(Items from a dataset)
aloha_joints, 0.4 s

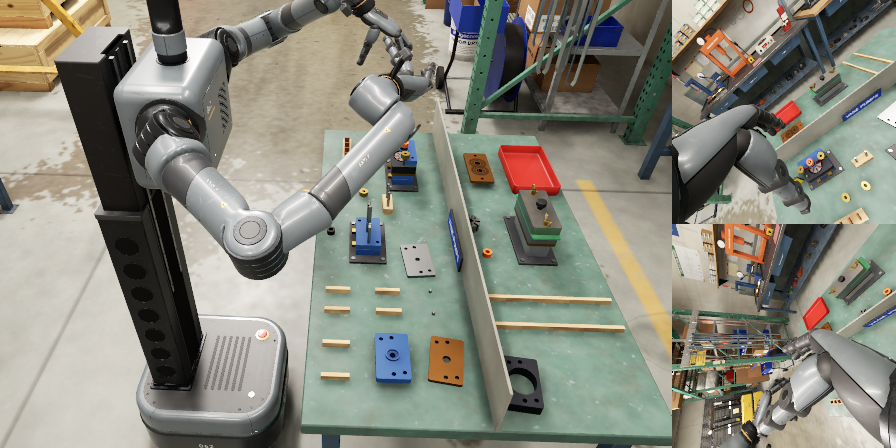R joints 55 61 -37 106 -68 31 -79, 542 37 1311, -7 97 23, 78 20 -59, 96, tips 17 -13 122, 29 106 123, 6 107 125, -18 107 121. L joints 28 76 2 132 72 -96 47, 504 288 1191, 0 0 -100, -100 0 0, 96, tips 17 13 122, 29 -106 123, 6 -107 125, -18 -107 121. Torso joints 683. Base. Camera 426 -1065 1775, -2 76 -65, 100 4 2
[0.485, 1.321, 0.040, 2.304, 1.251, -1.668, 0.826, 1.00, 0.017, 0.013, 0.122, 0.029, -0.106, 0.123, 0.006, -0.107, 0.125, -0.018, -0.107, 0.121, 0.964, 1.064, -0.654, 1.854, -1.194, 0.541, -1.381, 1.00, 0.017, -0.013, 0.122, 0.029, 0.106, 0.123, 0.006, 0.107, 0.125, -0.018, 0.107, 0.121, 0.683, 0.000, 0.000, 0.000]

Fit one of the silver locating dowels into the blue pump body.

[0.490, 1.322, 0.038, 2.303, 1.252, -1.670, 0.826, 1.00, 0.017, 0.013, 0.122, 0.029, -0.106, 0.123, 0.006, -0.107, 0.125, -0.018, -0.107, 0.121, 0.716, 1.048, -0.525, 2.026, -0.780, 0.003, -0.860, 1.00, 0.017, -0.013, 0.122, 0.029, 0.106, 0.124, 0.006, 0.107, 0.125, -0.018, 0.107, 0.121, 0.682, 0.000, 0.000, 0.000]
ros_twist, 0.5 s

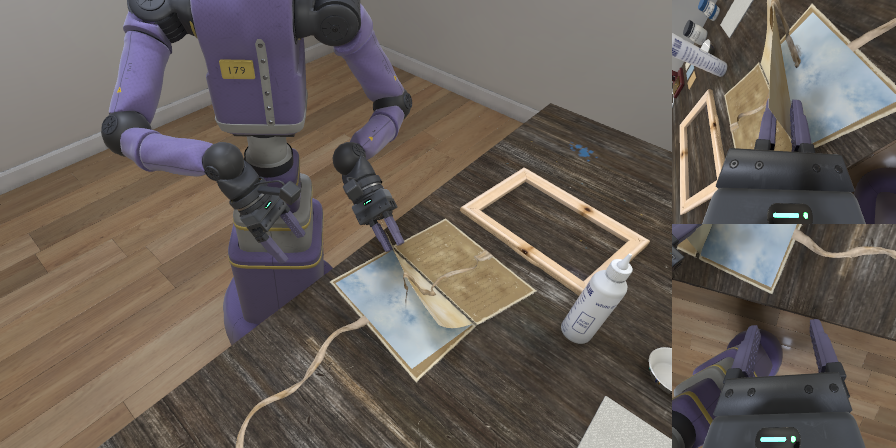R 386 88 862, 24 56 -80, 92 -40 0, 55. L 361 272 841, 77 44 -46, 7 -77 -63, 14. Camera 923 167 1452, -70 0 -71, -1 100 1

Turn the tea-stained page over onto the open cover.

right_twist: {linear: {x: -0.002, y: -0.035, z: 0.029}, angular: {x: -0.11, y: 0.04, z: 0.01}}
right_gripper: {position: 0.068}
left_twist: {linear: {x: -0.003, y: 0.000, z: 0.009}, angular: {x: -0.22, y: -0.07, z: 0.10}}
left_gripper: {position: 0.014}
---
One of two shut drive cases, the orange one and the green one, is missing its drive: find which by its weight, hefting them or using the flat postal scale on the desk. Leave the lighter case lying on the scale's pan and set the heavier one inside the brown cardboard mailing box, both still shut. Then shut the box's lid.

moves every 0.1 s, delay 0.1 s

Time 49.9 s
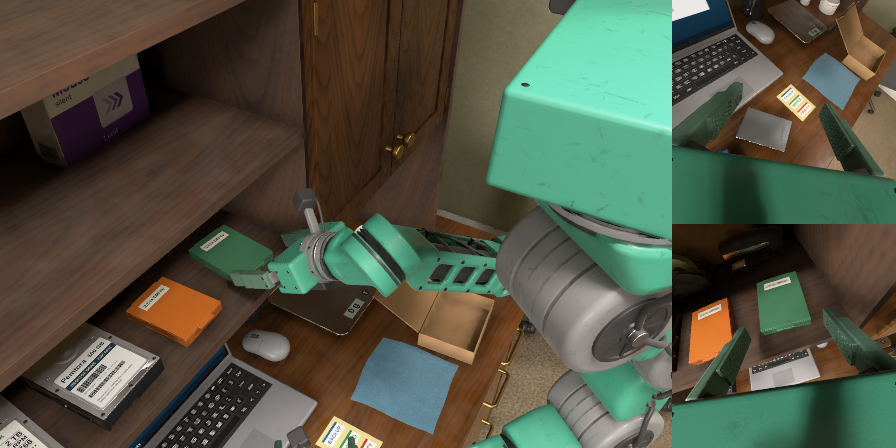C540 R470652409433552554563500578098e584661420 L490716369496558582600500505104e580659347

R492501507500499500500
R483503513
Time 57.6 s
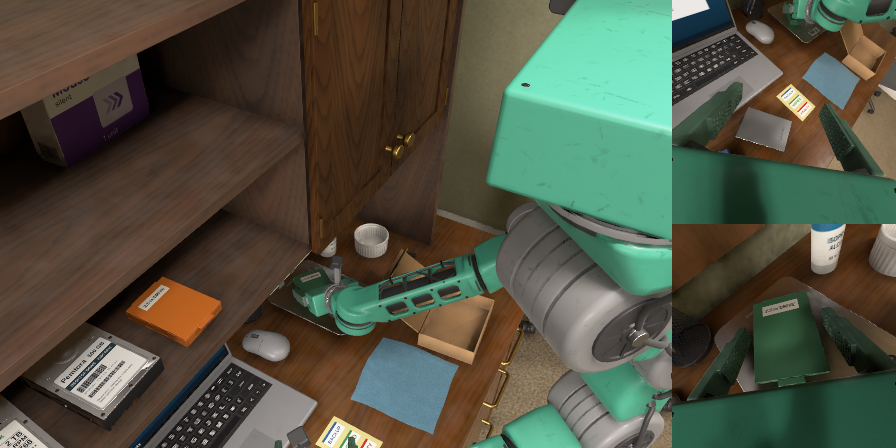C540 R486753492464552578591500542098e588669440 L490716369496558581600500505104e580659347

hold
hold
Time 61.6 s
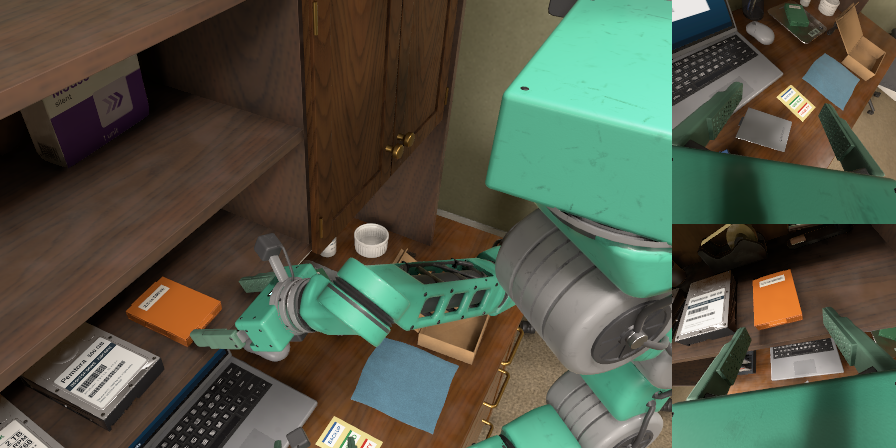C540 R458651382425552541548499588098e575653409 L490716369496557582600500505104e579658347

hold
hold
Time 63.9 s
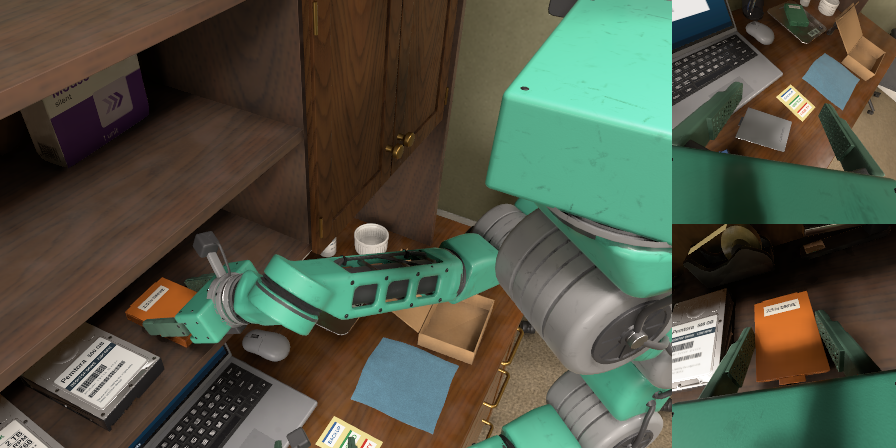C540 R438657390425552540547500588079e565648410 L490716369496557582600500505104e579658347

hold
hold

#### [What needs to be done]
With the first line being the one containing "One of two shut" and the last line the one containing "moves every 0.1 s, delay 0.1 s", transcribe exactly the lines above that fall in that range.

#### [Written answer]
One of two shut drive cases, the orange one and the green one, is missing its drive: find which by its weight, hefting them or using the flat postal scale on the desk. Leave the lighter case lying on the scale's pan and set the heavier one inside the brown cardboard mailing box, both still shut. Then shut the box's lid.

moves every 0.1 s, delay 0.1 s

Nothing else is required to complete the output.